# What is a free module?

Among modules over a commutative ring $R$, the module $R^n$ has a nice feature: homomorphisms from $R^n$ to another module $M$ are entirely determined by where they send the $n$ elements $(1,0,\dots,0)$, $(0,1,0,\dots, 0)$, up to $(0,\dots,0,1)$. Moreover, any choice of where we want those basis elements to be sent in $M$ extends uniquely to a homomorphism $R^n\to M$. Thus homomorphisms $R^n\to M$ correspond bijectively to $n$-tuples of elements of $M$. This is an example of a universal property: $R^n$ is the universal module equipped with an $n$-tuple of elements, also called the free module on $n$ elements.

What about the free module on an infinite collection of elements?

Given an arbitrary indexing set $I$, there’s a clear candidate for the free module on an $I$-family of elements: the product module $R^I:= \prod_{i\in I} R$.

Question: Is $R^I$ the free module on an $I$-family of elements?

More precisely, if we let $\mathrm{e}_i\in R^I$ be the element whose $i$th component is $1$ and all of whose other components are $0$, does every $I$-tuple of elements of $M$ arise as the image of $(\mathrm{e}_i)_{i\in I}$ under a unique homomorphism $R^I\to M$?

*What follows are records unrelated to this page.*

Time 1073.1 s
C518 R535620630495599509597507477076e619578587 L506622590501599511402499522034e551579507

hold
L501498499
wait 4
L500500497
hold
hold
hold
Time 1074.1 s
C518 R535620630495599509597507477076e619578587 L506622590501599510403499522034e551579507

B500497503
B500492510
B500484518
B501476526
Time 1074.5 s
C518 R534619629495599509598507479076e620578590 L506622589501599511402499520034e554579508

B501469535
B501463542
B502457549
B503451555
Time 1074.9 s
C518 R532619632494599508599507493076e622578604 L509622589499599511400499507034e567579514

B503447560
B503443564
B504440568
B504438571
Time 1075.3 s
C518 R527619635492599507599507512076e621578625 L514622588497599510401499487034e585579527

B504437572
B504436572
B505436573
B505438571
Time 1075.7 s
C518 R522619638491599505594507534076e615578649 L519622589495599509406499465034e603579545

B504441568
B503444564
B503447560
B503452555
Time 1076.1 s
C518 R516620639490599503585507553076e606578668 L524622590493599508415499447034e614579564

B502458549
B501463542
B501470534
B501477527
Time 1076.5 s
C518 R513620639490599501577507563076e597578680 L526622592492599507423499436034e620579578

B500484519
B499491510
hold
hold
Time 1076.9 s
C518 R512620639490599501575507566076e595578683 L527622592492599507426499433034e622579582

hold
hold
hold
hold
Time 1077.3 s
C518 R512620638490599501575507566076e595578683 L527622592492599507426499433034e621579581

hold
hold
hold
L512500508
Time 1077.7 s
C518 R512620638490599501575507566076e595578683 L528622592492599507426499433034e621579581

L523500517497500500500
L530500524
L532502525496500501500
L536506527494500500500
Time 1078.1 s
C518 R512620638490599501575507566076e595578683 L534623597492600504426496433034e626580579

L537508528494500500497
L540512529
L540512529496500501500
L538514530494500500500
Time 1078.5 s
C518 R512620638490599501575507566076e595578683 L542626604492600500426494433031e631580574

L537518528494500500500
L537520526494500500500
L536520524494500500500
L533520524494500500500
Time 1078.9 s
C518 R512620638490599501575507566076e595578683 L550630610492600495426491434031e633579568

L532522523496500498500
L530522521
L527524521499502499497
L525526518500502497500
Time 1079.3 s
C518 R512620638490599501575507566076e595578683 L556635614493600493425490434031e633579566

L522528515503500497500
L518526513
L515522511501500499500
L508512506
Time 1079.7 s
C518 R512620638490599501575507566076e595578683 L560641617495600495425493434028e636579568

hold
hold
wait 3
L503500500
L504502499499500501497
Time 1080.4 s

Answer: No! Let $R$ be the field $\mathbb{R}$, and let $I=\mathbb{N}$ so that $R^I$ is just the vector space of infinite sequences of real numbers. Now let $M$ be the vector space whose elements are again infinite sequences of real numbers, but up to an equivalence where we regard two sequences as the same if they differ in only finitely many places. We have a natural map $R^I\to M$ sending each sequence to its equivalence class, and in particular all the $\mathrm{e}_i$ are sent to the class of $(0,0,\dots)$. But there’s another map $R^I\to M$ sending each $\mathrm{e}_i$ to $0$—the zero map! Even though these two maps act the same way on the $\mathrm{e}_i$, they are not the same map: the former sends $(1,1,\dots)$ and $(0,0,\dots)$ to different equivalence classes, since they differ in infinitely many places.

The general problem is that if $I$ is infinite then the elements $\mathrm{e}_i$ do not generate $R^I$: any element with infinitely many nonzero components is outside of their span, so its image is not determined by the images of the $\mathrm{e}_i$. But this problem can be fixed by taking the submodule of $R^I$ that they do generate, which is called $R^{(I)}$ or $R^{\oplus I}$. This is the submodule of $R^I$ consisting of those elements with only finitely many nonzero components, and every such element can be uniquely written as an $R$-linear combination of the $\mathrm{e}_i$. Therefore arbitrary assignments $\mathrm{e}_i\mapsto m_i$ extend uniquely to $R$-module homomorphisms $R^{(I)}\to M$, so $R^{(I)}$ is the true free module on an $I$-family of elements.

Question: Okay, so $R^I$ isn’t the free module on its $I$-family $(\mathrm{e}_i)_{i\in I}$ if $I$ is infinite, even if $R$ is a field, but it’s still abstractly free, right? It has some basis?

Answer: No, not in general! Free modules are always flat, but only for some rings $R$ is the $R$-module $R^I$ flat for all index sets $I$: the coherent rings. A ring is coherent if its finitely generated ideals are finitely presented as modules, so in particular, every Noetherian ring is coherent, but there are more, like any polynomial ring in infinitely many variables $k[x_1,x_2,\dots]$.

What’s an example of a non-coherent ring? In a sense the simplest example is $R=\mathbb{Q}[y,x_1,x_2,\dots]/(yx_1,yx_2,\dots)$, since the ideal $(y)$ is finitely generated but not finitely presented; the kernel of the surjection $R\twoheadrightarrow (y)$ is the annihilator of $y$, namely $(x_1,x_2,\dots)$, which is not finitely generated. And in fact, $R^{\mathbb{N}}$ has no $R$-basis.